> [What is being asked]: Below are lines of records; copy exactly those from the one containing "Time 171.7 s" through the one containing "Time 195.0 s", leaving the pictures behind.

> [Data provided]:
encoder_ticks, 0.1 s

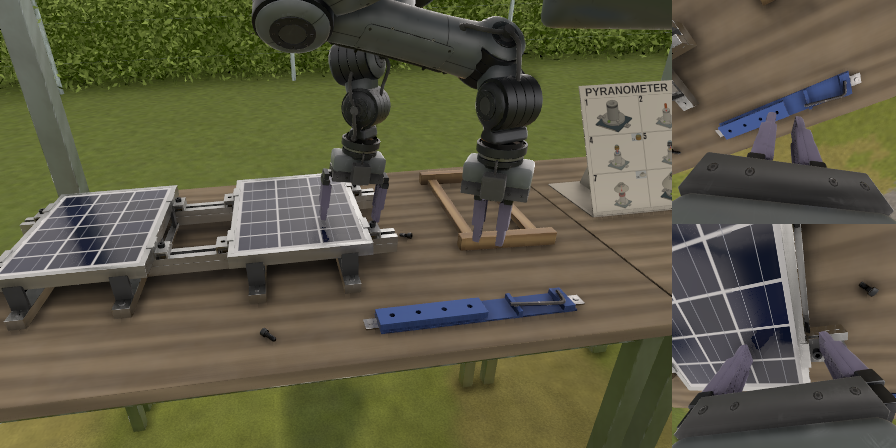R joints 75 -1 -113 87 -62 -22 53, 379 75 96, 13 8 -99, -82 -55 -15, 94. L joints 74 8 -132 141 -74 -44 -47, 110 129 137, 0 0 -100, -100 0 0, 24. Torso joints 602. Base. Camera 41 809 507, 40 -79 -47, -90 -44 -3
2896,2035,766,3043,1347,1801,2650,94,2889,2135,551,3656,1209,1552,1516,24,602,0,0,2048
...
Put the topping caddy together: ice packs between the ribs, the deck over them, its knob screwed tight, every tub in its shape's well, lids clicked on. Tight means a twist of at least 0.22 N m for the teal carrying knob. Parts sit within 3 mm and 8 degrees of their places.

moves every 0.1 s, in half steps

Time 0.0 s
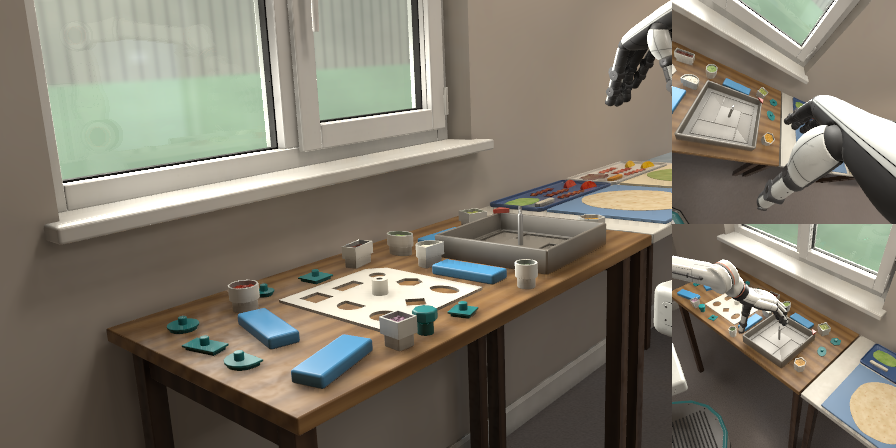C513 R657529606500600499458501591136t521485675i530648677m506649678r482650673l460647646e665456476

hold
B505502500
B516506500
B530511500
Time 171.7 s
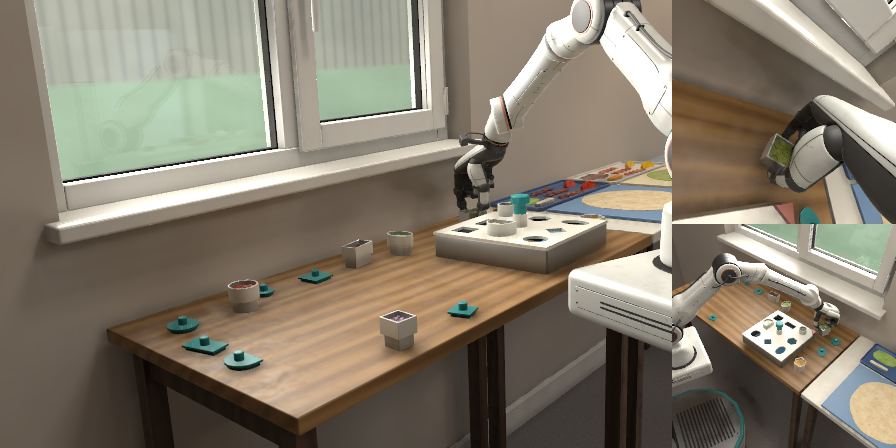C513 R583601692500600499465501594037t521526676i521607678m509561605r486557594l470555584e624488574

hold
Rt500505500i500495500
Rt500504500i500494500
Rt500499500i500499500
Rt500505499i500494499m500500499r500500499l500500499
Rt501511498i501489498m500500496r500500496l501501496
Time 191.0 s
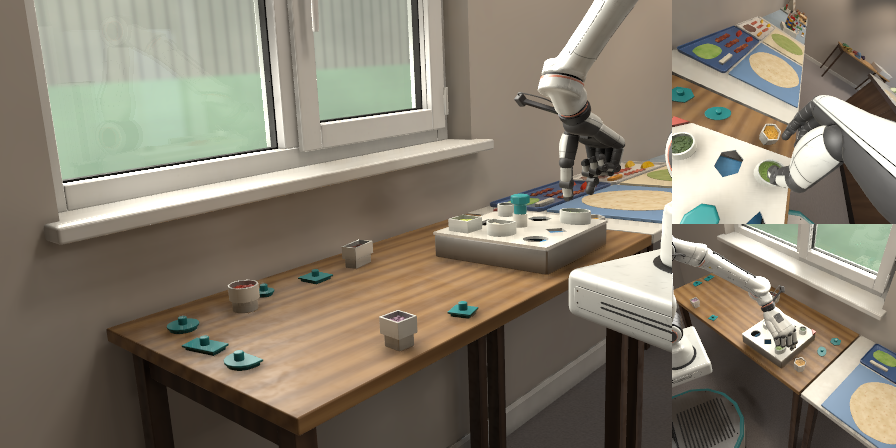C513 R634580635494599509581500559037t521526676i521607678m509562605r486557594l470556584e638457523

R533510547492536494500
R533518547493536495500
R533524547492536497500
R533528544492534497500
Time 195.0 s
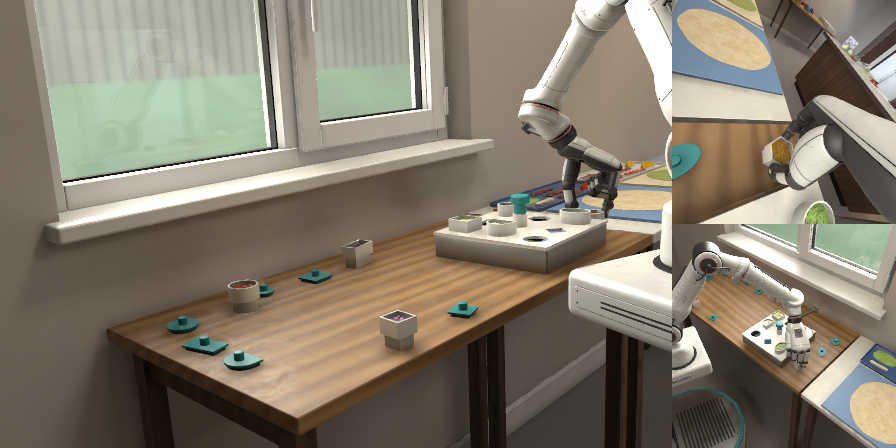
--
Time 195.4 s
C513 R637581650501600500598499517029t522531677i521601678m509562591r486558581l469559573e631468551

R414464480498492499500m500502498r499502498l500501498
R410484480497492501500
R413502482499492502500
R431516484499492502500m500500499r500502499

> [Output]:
Time 171.7 s
C513 R583601692500600499465501594037t521526676i521607678m509561605r486557594l470555584e624488574

hold
Rt500505500i500495500
Rt500504500i500494500
Rt500499500i500499500
Rt500505499i500494499m500500499r500500499l500500499
Rt501511498i501489498m500500496r500500496l501501496
Time 191.0 s
C513 R634580635494599509581500559037t521526676i521607678m509562605r486557594l470556584e638457523

R533510547492536494500
R533518547493536495500
R533524547492536497500
R533528544492534497500
Time 195.0 s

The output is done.